CyrusOne was formerly a REIT, but was acquired by investment firms this year KKR and Global Infrastructure Partners. When the company moved to the drought-stricken Phoenix area, it used a different, albeit more expensive, cooling method.

“It’s kind of our ‘aha moment’ where we have to make decisions. We’ve changed our design to move towards zero water consumption, so we don’t run into that kind of risk. that’s it,” Myers said.

Realizing the water danger in New Mexico, Meta, formerly known as Facebook, ran a test program on its Los Lunas data center to reduce relative humidity from 20% to 13%, reducing water consumption. Since then, it has done this in all its hubs.

But Meta’s overall water consumption is still steadily increasing, with a fifth of that water last year coming from areas deemed “water-stressed,” according to Meta’s website. It actively restores water and set a goal last year to restore more water than it consumes by 2030, starting in the west.

Microsoft has also set a goal of becoming an “active country” by 2030.

“The good news is that we’ve invested over the years in continuous innovation in this space so we can essentially recycle almost all of our water,” said Brad Smith, president of Microsoft. used in its data centers”. “In places where it rains, like the Pacific Northwest where we have our headquarters in Seattle, we catch the rain from the roof. In places where it doesn’t rain like Arizona, we develop condensation techniques.”

While companies with their own data centers can do that, so-called co-location data centers for multi-tenancy are increasingly being acquired by private equity firms in search of real estate growth.
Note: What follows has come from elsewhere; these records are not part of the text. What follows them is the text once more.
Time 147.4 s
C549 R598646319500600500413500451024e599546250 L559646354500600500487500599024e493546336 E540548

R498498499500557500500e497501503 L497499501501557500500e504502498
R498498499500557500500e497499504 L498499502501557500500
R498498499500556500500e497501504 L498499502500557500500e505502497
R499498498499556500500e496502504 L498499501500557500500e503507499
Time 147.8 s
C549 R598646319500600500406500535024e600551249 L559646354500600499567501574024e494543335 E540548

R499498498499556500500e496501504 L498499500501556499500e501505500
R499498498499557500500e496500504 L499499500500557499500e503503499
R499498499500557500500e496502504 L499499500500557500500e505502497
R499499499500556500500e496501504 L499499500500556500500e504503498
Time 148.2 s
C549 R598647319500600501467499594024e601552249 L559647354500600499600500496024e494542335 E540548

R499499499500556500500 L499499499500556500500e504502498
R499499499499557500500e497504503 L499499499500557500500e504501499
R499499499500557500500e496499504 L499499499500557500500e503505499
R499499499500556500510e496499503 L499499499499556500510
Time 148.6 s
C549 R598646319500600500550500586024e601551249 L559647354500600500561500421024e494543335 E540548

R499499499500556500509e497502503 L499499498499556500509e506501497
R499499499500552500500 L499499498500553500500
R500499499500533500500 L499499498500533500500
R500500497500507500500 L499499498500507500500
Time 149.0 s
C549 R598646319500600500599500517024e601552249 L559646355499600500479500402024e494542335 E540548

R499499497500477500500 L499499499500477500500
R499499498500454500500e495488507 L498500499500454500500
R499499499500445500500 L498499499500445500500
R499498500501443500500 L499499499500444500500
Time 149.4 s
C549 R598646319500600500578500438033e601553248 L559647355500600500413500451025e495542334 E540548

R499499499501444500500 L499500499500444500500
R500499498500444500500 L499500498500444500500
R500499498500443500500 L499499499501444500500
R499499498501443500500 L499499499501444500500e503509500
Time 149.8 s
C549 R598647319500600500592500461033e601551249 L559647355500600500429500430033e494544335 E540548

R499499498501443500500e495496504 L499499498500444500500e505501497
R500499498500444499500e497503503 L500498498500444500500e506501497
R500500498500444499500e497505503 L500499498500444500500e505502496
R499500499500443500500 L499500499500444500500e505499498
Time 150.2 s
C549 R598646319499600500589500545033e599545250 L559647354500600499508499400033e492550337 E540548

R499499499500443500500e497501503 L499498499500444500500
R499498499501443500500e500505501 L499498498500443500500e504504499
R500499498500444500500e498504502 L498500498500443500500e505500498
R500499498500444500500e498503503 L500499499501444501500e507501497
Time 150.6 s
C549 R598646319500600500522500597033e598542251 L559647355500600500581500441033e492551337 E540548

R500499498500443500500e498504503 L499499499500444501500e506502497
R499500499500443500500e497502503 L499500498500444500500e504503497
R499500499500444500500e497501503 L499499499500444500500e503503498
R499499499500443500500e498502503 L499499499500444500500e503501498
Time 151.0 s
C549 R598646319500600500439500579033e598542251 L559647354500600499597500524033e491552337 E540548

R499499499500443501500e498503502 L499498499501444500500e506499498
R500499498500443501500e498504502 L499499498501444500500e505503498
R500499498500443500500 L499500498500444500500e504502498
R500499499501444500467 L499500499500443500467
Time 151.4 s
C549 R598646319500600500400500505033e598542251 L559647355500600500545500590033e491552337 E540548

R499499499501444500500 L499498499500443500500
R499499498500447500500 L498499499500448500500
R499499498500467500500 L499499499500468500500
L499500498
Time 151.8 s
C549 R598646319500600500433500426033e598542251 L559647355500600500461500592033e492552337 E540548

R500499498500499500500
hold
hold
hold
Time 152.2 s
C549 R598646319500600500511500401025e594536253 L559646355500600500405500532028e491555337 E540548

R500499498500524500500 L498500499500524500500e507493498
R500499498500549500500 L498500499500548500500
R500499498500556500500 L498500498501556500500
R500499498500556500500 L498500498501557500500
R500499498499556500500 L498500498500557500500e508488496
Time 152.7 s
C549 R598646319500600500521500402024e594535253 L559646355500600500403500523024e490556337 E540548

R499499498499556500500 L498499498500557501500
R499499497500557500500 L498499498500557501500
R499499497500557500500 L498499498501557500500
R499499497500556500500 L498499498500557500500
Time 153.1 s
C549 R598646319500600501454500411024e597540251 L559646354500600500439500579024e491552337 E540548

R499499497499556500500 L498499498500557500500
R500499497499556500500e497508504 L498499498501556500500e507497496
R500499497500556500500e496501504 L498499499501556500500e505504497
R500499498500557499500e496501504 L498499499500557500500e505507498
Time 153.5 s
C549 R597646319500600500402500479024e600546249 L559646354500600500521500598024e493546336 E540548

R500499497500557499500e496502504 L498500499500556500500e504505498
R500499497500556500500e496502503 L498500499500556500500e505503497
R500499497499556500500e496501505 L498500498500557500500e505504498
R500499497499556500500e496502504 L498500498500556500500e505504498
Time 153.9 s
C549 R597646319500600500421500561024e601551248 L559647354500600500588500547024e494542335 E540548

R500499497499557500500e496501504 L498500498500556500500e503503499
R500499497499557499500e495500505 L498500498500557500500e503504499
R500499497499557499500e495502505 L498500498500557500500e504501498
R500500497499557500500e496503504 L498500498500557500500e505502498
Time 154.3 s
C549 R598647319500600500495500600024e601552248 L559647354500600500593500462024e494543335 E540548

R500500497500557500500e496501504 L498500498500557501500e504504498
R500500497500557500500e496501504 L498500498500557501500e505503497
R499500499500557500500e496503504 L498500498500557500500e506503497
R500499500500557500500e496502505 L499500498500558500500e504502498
There are currently about 1800 co-located data centers in the US and that number is growing as data centers are among the hottest real estate around, offering huge returns for investors. . But the risks from drought are only getting worse. Just over half (50.46%) of the nation is in a state of drought and more than 60% of the lower 48 states, according to the latest reading from US Drought Monitoring. That’s a 9% increase from just a month ago. Much of the west and Midwest in ‘severe’ drought

Smith added: “We need to innovate to get out of the climate crisis. The better we innovate, the cheaper it gets, and the faster we’ll move towards meeting these climate goals.”